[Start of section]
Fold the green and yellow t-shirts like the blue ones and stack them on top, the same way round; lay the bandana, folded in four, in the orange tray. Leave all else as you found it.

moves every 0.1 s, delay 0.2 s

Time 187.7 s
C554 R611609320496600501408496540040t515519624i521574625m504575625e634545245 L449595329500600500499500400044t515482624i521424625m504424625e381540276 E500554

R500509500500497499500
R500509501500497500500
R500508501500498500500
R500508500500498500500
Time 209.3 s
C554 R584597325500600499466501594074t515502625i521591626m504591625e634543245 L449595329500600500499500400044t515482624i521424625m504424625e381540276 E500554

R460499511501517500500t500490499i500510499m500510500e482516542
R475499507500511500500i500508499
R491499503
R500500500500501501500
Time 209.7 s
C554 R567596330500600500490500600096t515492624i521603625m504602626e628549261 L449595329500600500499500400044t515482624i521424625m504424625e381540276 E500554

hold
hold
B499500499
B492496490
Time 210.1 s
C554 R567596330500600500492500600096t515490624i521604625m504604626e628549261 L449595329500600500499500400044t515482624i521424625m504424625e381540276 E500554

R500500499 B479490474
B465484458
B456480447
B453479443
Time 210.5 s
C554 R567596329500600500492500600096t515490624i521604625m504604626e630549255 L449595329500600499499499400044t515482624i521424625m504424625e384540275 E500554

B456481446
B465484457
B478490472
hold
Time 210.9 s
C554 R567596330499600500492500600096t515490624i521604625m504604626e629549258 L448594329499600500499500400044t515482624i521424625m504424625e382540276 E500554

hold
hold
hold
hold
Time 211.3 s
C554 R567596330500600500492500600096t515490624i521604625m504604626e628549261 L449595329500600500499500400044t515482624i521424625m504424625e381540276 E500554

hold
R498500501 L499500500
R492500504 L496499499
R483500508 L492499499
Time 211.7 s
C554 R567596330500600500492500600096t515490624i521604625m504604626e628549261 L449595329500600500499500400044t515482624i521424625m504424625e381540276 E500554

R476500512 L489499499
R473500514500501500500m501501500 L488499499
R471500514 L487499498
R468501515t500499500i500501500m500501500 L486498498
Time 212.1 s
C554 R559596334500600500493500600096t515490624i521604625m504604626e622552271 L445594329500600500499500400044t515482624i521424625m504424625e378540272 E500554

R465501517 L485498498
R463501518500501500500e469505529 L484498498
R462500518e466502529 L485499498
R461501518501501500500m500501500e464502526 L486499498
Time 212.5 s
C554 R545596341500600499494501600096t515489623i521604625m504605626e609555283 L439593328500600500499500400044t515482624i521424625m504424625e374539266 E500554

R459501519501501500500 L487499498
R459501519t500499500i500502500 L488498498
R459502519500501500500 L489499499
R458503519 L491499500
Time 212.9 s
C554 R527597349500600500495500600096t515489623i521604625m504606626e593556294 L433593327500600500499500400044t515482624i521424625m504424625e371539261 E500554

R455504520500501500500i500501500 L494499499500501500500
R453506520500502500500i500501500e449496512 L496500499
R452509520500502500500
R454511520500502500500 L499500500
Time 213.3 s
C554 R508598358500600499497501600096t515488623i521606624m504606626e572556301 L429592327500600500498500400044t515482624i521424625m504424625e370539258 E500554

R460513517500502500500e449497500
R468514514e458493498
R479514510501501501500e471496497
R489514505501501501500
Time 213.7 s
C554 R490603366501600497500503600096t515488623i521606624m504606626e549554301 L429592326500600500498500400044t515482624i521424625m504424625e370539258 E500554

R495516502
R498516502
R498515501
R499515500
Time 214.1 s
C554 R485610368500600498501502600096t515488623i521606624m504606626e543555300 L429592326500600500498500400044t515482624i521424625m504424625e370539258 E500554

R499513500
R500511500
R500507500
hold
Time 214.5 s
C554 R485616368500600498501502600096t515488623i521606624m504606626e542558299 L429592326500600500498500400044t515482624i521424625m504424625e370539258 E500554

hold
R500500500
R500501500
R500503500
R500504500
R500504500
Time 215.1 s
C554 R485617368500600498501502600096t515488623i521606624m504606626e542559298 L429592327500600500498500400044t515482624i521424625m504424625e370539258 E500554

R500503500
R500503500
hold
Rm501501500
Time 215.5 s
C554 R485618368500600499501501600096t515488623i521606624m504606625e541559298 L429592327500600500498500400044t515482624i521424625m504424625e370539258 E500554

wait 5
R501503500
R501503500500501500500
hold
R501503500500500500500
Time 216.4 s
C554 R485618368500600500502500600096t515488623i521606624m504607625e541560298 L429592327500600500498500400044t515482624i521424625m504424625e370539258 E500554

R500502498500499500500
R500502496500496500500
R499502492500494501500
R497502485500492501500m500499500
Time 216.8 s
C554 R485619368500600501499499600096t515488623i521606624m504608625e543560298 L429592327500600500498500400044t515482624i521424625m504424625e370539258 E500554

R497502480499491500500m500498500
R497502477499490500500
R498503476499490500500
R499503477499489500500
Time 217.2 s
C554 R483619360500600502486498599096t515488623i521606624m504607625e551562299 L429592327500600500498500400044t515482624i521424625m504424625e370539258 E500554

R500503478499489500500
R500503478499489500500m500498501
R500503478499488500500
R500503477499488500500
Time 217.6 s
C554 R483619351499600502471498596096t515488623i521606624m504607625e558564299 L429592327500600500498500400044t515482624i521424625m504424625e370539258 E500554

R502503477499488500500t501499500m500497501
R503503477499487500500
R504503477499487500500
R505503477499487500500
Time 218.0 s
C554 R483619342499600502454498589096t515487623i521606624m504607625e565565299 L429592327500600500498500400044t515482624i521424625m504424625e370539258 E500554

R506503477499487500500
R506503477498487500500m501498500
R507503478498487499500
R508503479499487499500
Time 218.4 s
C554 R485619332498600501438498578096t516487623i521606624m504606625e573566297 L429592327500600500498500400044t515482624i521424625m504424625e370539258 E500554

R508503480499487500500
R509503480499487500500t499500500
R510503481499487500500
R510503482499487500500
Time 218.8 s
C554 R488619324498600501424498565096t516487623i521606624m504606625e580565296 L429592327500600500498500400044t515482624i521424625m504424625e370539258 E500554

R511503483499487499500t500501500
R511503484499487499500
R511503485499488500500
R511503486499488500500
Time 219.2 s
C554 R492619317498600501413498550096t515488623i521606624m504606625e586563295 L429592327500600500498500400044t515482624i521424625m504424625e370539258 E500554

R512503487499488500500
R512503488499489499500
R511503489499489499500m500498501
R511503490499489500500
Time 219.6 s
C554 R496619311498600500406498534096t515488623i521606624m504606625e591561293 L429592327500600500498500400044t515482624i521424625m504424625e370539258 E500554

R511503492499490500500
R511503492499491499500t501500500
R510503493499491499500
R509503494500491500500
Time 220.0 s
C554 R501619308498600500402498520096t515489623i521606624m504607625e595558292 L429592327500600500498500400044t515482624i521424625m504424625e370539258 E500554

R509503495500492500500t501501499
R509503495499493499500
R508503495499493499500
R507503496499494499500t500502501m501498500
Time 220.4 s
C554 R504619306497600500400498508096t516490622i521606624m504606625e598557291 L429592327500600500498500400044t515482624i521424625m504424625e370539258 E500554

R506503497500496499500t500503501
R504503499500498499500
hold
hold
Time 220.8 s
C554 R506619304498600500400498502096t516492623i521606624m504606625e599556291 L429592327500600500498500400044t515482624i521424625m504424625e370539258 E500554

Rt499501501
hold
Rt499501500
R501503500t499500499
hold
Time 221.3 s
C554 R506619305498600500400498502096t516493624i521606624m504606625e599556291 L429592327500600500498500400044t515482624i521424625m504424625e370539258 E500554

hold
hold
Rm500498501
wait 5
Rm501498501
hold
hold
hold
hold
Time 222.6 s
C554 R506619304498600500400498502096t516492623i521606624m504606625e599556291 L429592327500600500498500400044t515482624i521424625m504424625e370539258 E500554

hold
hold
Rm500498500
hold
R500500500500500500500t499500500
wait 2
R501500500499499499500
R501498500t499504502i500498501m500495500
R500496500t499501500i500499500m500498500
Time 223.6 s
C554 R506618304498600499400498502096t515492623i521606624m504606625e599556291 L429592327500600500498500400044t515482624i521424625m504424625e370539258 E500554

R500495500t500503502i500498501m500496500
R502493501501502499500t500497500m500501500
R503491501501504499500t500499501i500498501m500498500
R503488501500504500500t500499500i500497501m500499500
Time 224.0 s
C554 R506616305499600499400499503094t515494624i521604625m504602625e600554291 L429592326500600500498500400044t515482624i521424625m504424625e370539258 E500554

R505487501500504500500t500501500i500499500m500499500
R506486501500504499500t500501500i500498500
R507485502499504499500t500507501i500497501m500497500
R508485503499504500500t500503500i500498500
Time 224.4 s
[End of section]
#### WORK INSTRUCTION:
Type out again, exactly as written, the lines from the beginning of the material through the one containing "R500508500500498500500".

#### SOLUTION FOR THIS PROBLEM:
Fold the green and yellow t-shirts like the blue ones and stack them on top, the same way round; lay the bandana, folded in four, in the orange tray. Leave all else as you found it.

moves every 0.1 s, delay 0.2 s

Time 187.7 s
C554 R611609320496600501408496540040t515519624i521574625m504575625e634545245 L449595329500600500499500400044t515482624i521424625m504424625e381540276 E500554

R500509500500497499500
R500509501500497500500
R500508501500498500500
R500508500500498500500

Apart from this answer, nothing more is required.